Propensity Score Calibration

We use a toy example to demonstrate the calibration of propensity scores generated by a simple GaussianNB model.

Reproduce sci-kit learn example

First, we reproduce a simple “three-blob” sci-kit learn example which illustrates how using a CalibratedClassifierCV improves propensity predictions under both “isotonic” and “sigmoid” methods.

In this example, we fit a GaussianNB model to a population containing three blobs and essentially one predictive covariate (see graph):

  • bottom left (all class 0, treatment propensity=0)
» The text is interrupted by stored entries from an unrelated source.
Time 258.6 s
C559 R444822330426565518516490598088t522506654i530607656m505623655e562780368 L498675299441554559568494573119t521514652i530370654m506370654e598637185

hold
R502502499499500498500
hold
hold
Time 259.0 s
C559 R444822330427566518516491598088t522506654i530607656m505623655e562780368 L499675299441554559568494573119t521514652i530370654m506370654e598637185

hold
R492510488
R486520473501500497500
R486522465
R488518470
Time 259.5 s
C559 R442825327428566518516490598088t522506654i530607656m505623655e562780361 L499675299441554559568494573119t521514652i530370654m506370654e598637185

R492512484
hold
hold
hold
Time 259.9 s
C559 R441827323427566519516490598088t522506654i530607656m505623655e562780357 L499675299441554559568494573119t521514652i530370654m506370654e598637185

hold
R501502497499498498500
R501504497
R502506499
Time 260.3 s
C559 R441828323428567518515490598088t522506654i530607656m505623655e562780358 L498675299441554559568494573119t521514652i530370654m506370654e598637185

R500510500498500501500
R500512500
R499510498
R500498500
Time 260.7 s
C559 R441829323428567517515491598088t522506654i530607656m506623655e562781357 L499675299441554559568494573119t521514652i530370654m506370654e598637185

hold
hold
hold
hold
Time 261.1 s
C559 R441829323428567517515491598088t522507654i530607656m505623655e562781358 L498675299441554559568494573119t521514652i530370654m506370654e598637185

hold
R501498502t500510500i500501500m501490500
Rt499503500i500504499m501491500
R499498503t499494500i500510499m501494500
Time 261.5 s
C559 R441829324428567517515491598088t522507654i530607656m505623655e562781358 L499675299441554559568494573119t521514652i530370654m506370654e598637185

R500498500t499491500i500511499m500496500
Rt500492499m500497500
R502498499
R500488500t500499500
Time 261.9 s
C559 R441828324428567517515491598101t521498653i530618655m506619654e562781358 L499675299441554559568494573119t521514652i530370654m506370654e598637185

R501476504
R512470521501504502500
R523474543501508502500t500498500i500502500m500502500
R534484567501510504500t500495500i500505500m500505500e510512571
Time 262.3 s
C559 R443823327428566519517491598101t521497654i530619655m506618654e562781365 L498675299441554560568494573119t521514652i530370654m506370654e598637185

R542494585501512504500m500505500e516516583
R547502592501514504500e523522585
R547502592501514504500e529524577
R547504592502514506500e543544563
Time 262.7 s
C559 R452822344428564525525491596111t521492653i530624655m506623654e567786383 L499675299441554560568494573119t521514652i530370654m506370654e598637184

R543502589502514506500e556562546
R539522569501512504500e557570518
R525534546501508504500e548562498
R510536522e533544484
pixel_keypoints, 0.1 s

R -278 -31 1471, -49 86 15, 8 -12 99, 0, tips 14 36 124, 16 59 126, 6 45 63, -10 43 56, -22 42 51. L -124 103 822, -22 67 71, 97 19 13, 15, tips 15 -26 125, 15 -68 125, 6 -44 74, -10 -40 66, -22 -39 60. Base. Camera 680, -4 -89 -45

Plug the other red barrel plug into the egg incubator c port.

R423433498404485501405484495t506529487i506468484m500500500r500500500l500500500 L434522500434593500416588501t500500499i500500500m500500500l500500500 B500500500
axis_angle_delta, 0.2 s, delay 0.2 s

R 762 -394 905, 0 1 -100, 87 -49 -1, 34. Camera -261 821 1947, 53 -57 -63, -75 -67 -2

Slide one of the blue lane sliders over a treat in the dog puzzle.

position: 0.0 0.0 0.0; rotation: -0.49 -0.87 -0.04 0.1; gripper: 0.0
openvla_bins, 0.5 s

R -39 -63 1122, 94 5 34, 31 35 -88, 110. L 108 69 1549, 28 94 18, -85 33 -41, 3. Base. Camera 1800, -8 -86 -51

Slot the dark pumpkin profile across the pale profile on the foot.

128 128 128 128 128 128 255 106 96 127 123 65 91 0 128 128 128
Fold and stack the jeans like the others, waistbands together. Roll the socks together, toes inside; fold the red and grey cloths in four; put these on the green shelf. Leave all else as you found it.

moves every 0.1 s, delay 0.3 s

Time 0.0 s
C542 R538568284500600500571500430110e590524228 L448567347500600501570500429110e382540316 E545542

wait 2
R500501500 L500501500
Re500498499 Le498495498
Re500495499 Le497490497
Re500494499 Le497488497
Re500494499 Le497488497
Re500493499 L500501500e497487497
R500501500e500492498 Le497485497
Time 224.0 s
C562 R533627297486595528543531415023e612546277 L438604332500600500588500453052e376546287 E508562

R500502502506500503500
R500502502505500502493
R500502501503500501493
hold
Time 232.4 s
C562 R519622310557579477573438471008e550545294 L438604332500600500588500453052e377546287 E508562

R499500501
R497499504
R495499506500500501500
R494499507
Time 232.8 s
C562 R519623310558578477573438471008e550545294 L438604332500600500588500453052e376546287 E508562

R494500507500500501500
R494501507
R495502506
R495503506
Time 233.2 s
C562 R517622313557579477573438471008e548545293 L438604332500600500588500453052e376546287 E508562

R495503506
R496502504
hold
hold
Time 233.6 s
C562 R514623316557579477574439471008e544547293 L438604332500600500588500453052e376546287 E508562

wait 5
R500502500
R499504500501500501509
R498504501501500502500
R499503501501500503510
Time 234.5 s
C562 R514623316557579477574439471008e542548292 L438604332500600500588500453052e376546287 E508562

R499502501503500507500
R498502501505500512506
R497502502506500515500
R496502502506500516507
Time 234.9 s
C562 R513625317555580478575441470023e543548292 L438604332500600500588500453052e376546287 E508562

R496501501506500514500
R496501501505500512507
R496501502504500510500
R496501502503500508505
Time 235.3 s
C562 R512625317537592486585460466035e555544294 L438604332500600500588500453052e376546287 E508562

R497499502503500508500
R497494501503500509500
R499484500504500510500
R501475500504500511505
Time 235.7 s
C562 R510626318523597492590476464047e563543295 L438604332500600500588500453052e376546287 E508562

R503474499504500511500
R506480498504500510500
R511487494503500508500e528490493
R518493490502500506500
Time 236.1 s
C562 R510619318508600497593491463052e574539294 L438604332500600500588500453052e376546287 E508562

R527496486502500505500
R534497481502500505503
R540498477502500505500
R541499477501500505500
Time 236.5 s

  • middle (50/50 mix of purple and red, treatment propensity=0.5)

  • top right (all class 1, treatment propensity=1)

We see that the isotonic calibration performs better than sigmoid calibration.

[1]:
# Following example at:
# https://scikit-learn.org/stable/auto_examples/calibration/plot_calibration.html#sphx-glr-auto-examples-calibration-plot-calibration-py
[2]:
import numpy as np

from sklearn.datasets import make_blobs
from sklearn.model_selection import train_test_split

n_samples = 50000

# Generate 3 blobs with 2 classes where the second blob contains
# half positive samples and half negative samples. Probability in this
# blob is therefore 0.5.
centers = [(-5, -5), (0, 0), (5, 5)]
X, y = make_blobs(n_samples=n_samples, centers=centers, shuffle=False, random_state=42)

y[: n_samples // 2] = 0
y[n_samples // 2 :] = 1
sample_weight = np.random.RandomState(42).rand(y.shape[0])

# split train, test for calibration
X_train, X_test, y_train, y_test, sw_train, sw_test = train_test_split(
    X, y, sample_weight, test_size=0.9, random_state=42
)
[3]:
from sklearn.calibration import CalibratedClassifierCV
from sklearn.metrics import brier_score_loss
from sklearn.naive_bayes import GaussianNB

# With no calibration
clf = GaussianNB()
clf.fit(X_train, y_train)  # GaussianNB itself does not support sample-weights
prob_pos_clf = clf.predict_proba(X_test)[:, 1]

# With isotonic calibration
clf_isotonic = CalibratedClassifierCV(clf, cv=2, method="isotonic")
clf_isotonic.fit(X_train, y_train, sample_weight=sw_train)
prob_pos_isotonic = clf_isotonic.predict_proba(X_test)[:, 1]

# With sigmoid calibration
clf_sigmoid = CalibratedClassifierCV(clf, cv=2, method="sigmoid")
clf_sigmoid.fit(X_train, y_train, sample_weight=sw_train)
prob_pos_sigmoid = clf_sigmoid.predict_proba(X_test)[:, 1]

print("Brier score losses: (the smaller the better)")

clf_score = brier_score_loss(y_test, prob_pos_clf, sample_weight=sw_test)
print("No calibration: %1.3f" % clf_score)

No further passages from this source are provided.